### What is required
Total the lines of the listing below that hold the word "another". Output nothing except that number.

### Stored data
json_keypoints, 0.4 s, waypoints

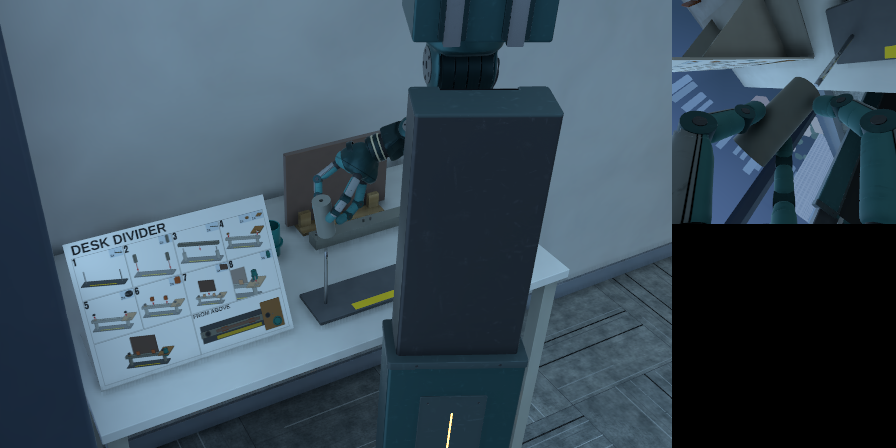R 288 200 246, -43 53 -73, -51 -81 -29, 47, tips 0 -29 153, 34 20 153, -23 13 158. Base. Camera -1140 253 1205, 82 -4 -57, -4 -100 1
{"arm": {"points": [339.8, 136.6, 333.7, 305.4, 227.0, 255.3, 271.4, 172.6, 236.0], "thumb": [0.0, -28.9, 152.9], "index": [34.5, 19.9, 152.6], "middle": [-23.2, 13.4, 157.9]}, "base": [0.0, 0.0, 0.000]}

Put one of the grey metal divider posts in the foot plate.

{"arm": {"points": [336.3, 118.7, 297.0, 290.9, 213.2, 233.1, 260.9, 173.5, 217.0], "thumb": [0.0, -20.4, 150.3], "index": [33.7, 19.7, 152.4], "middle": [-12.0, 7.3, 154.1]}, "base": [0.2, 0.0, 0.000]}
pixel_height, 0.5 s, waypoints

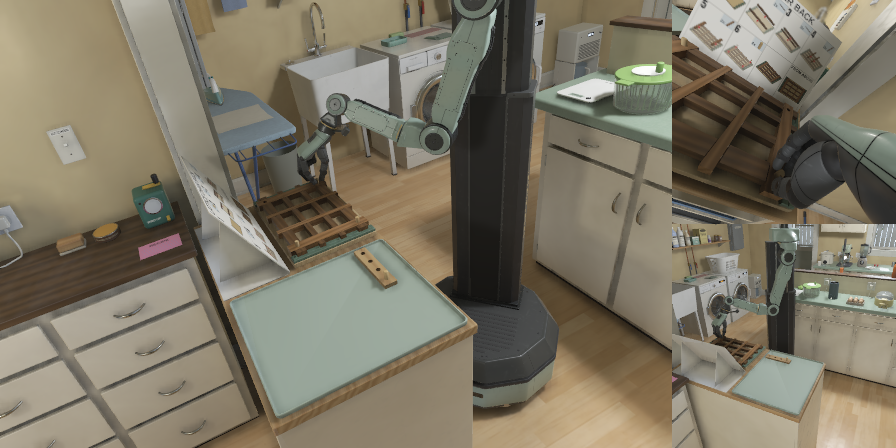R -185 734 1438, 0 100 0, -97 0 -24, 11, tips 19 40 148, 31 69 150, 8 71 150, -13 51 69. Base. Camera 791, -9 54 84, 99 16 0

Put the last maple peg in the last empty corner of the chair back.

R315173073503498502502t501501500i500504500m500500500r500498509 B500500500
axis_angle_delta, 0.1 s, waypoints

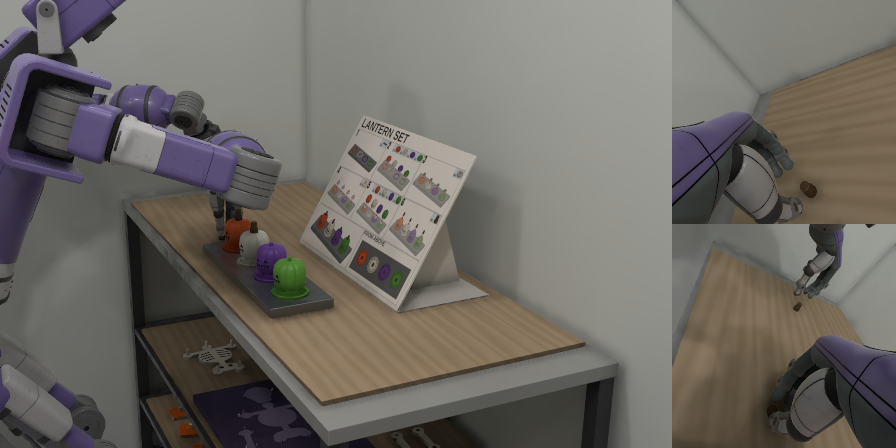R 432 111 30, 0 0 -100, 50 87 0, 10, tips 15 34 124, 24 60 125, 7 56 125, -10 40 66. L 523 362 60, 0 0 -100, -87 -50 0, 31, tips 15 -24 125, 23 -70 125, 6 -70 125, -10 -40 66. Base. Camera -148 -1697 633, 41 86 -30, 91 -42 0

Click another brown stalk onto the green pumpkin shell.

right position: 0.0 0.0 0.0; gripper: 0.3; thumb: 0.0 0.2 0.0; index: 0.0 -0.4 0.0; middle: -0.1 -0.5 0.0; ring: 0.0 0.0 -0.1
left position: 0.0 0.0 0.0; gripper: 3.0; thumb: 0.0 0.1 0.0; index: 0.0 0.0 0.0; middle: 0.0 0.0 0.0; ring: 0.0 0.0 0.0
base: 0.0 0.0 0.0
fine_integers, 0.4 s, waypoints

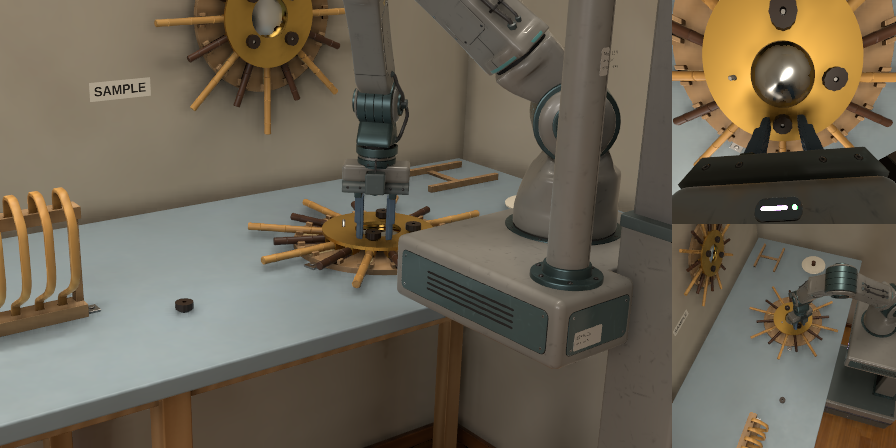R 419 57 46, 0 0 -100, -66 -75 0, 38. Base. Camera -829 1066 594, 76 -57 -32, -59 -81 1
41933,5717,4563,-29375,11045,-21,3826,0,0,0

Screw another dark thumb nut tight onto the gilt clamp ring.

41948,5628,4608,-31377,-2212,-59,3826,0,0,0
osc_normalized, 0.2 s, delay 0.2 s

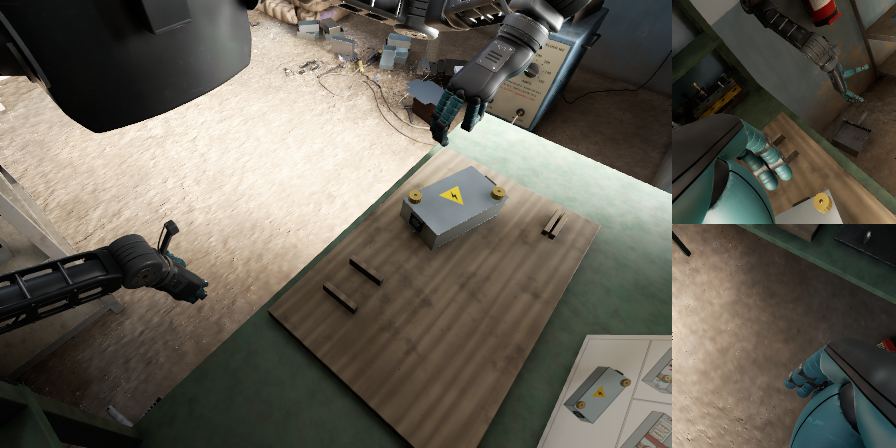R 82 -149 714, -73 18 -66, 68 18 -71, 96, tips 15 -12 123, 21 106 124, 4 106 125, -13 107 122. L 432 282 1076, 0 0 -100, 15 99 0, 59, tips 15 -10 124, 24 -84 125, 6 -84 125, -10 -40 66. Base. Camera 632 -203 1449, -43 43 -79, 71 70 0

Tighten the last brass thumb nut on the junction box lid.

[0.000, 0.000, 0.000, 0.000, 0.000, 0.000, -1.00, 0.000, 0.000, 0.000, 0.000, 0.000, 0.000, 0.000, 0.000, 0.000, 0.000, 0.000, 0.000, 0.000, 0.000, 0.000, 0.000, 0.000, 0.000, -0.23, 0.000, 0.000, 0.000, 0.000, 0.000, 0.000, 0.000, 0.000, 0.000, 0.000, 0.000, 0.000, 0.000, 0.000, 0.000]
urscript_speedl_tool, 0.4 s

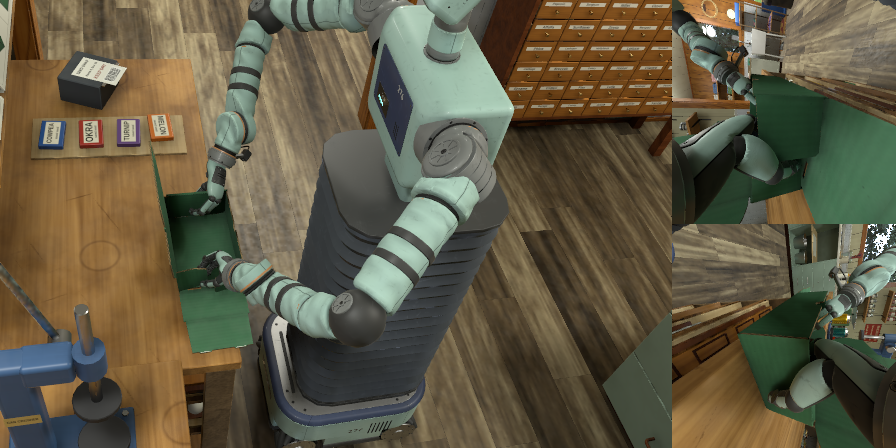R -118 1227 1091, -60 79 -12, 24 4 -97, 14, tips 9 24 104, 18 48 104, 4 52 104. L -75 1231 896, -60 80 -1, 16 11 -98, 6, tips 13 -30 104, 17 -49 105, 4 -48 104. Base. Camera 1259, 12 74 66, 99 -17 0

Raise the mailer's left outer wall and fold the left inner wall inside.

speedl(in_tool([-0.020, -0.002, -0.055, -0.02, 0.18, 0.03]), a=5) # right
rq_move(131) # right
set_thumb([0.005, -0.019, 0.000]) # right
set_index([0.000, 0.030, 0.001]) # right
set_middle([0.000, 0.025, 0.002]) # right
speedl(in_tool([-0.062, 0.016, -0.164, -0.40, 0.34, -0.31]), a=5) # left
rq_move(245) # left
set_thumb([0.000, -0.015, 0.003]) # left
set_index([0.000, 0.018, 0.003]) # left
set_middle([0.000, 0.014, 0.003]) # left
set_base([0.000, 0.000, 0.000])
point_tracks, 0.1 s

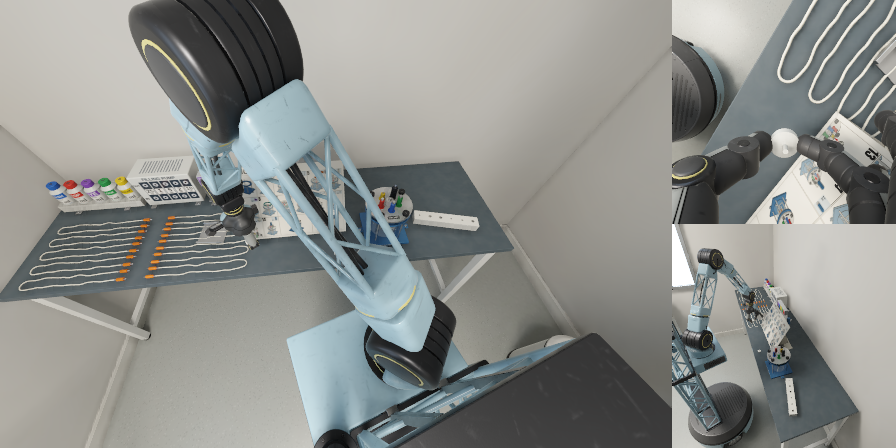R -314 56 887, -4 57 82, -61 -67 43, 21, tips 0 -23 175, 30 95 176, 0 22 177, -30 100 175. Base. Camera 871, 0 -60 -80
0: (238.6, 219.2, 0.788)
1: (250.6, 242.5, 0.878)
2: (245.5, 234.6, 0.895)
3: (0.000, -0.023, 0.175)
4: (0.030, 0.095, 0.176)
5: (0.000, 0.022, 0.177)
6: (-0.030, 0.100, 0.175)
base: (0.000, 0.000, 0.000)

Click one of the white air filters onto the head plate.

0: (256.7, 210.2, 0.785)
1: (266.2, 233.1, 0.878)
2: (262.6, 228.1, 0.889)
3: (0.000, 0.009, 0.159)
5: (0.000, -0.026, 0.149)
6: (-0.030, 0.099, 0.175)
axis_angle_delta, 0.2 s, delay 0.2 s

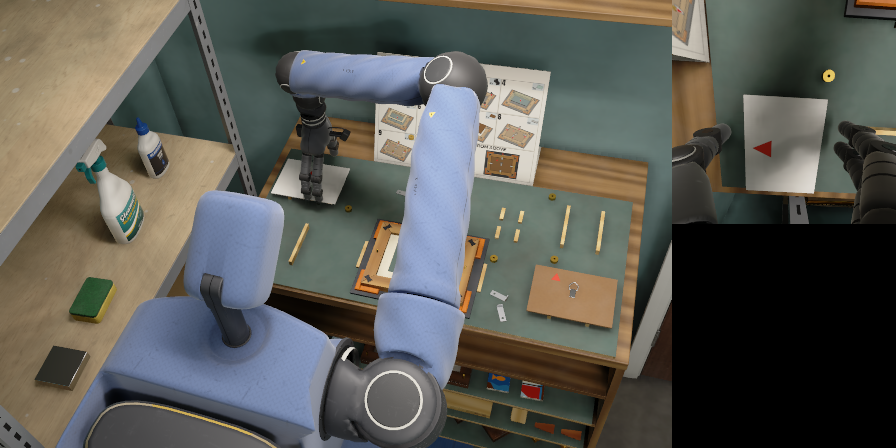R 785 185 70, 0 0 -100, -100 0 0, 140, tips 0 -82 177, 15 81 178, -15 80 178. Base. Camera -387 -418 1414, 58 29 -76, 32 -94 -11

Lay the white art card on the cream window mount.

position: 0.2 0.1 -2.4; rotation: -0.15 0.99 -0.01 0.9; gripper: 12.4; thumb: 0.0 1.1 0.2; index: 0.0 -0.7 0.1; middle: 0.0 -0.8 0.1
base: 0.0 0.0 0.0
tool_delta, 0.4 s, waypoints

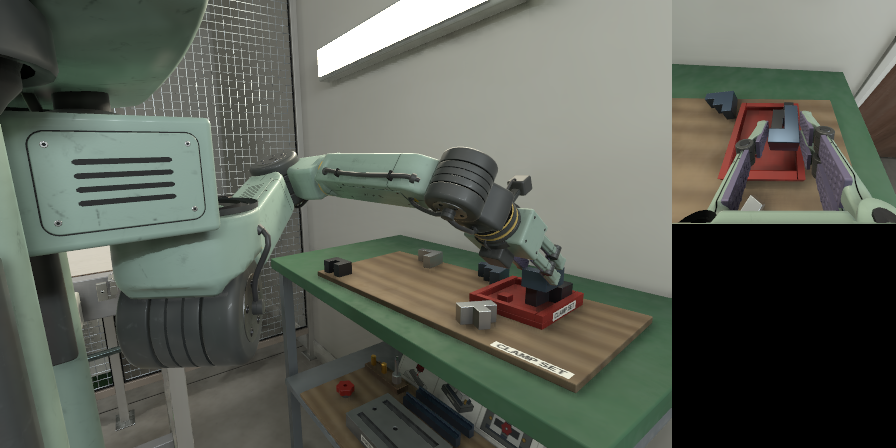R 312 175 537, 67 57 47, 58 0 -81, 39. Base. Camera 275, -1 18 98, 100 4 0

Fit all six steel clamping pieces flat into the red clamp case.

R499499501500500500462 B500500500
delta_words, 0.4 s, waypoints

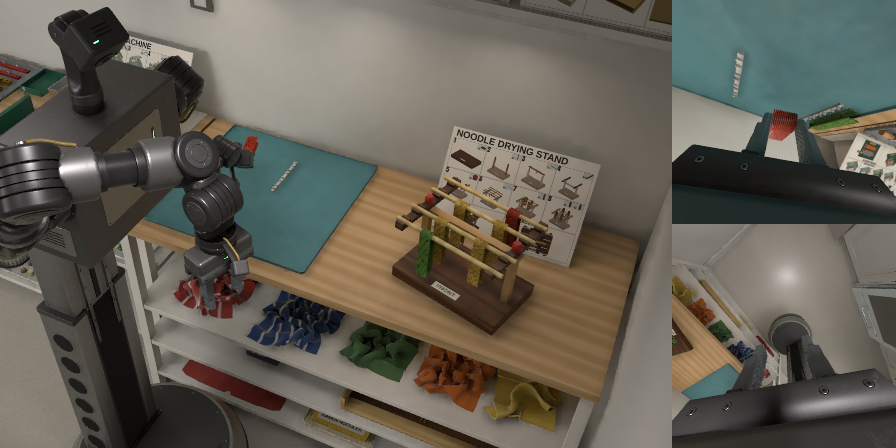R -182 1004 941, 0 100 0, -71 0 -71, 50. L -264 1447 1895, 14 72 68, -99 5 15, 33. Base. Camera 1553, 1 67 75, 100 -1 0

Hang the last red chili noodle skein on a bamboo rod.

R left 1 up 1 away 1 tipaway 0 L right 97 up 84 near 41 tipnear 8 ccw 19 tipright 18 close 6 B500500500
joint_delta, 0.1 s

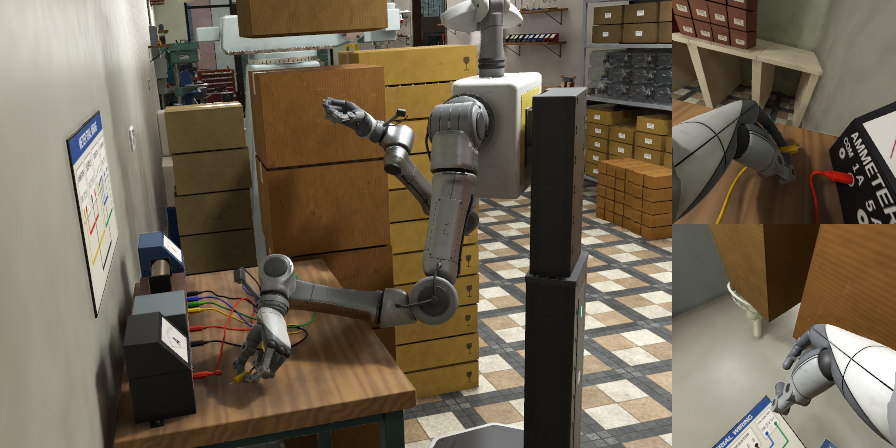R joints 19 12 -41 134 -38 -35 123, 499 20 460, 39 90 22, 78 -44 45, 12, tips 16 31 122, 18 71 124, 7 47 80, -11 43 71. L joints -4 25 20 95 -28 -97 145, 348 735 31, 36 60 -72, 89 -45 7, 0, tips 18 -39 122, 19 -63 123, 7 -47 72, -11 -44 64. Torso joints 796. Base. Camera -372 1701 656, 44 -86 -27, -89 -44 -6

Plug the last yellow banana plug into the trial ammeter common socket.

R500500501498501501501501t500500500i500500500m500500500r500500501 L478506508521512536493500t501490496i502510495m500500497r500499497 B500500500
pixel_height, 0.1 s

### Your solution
2